江戸時代を中心に全国各地で活動していた画家を調査して都道府県別に紹介しています。ただいま近畿地方を探索中。

UAG美術家研究所

文芸も絵画も独学で学んだ福田貂太郎

福田貂太郎「『いくさのにはの人通り』口絵」

福田貂太郎(1903-1991)は、明治36年前橋市に生まれた。前橋市立桃井尋常高等小学校を5年1学期に中退してから、以後、正規の学校教育を受けることはなかった。画家を志してからも、師につくことはなく、文芸も絵画も独学で学び、詩人の高橋元吉や伊藤信吉らと交流した。

昭和7年、29歳の時に知人に勧められて国展に出品して初入選、以後国展に出品した。昭和11年、33歳の時に、挿絵、装丁などの仕事で生計をたてるために上京して下落合に住んだが、翌年、日華事変に応召、中国大陸の各地を転戦し、昭和14年に召集解除となり帰還した。帰還後は、雑誌「現代」「キング」「講談倶楽部」「面白倶楽部」などのカット、挿絵の仕事を手がけた。

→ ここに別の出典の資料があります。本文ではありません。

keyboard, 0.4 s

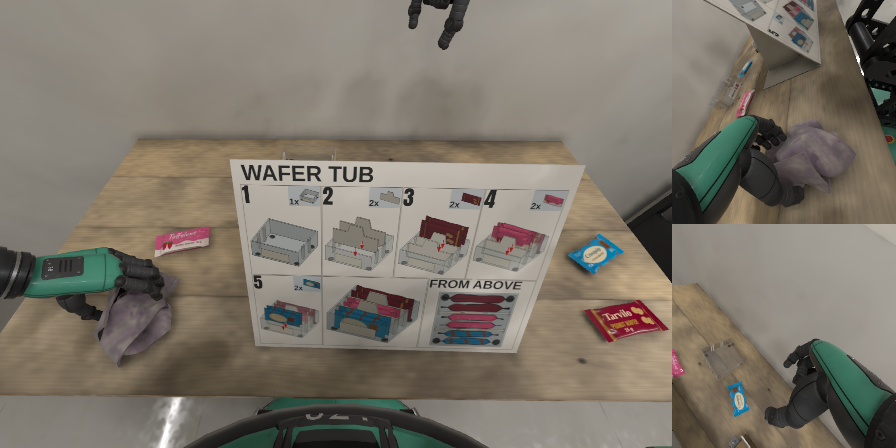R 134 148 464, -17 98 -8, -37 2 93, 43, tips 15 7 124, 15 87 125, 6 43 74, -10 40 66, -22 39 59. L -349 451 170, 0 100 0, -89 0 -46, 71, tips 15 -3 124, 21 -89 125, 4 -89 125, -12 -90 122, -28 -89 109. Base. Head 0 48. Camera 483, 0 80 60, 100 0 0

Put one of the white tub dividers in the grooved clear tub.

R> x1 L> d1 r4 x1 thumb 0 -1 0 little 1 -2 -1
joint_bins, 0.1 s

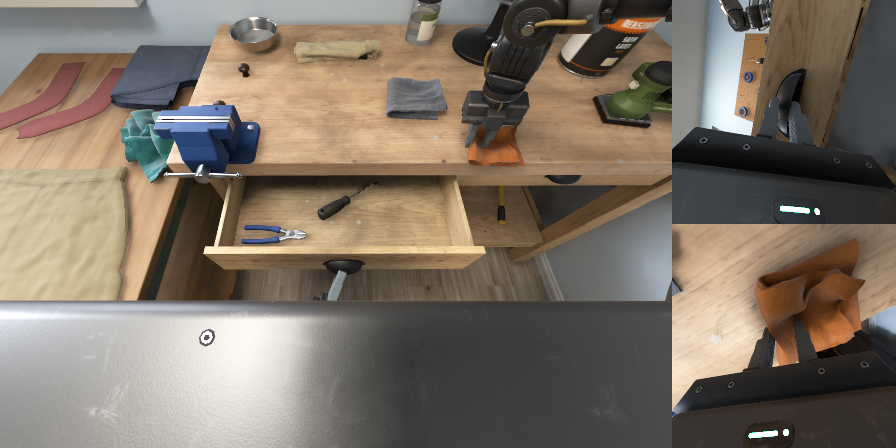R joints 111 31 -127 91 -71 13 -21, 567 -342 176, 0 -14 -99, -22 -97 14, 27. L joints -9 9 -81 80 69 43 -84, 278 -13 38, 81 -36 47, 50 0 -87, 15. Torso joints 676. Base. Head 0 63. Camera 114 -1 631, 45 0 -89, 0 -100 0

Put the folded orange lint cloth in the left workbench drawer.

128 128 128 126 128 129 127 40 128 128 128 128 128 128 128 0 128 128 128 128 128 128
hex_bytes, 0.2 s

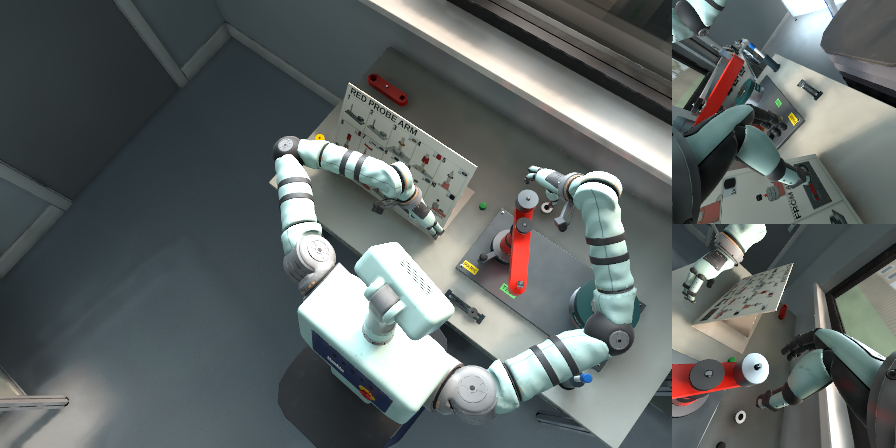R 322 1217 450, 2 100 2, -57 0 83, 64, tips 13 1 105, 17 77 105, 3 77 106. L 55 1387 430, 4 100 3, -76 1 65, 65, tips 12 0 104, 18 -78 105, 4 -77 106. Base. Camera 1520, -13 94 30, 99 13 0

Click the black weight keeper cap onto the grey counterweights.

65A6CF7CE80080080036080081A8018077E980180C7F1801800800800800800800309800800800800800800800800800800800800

昭和17年には第5回文展に初入選し、戦後は日展に出品していたが、昭和25年を最後に日展への出品をやめ、昭和29年には国展への出品もやめ、以後は無所属として活動した。柴田天馬訳『聊斎志異』全6巻、村上知行訳『水滸伝』全9巻、柴田天馬訳『三国志』全10巻、奥野信太郎『風流譚』など、中国関連の書籍の挿絵や装丁を多く手がけた。

福田貂太郎(1903-1991)ふくだ・てんたろう
明治36年前橋市生まれ。独学で油絵を学んだ。昭和7年第7回国展に風景画など4点が初入選、以後同展に出品した。昭和9年前橋市立図書館で初個展を開催。昭和11年上京、文芸雑誌の挿絵、カット絵、装丁などを手がけた。昭和17年第5回文展に初入選、戦後もしばらく国展と日展に出品し、日展には昭和25年まで出品、国展には昭和29年まで出品したが、昭和30年以降は無所属として活動した。県展には早くから出品し、県美術会常任理事をつとめた。平成3年、87歳で死去した。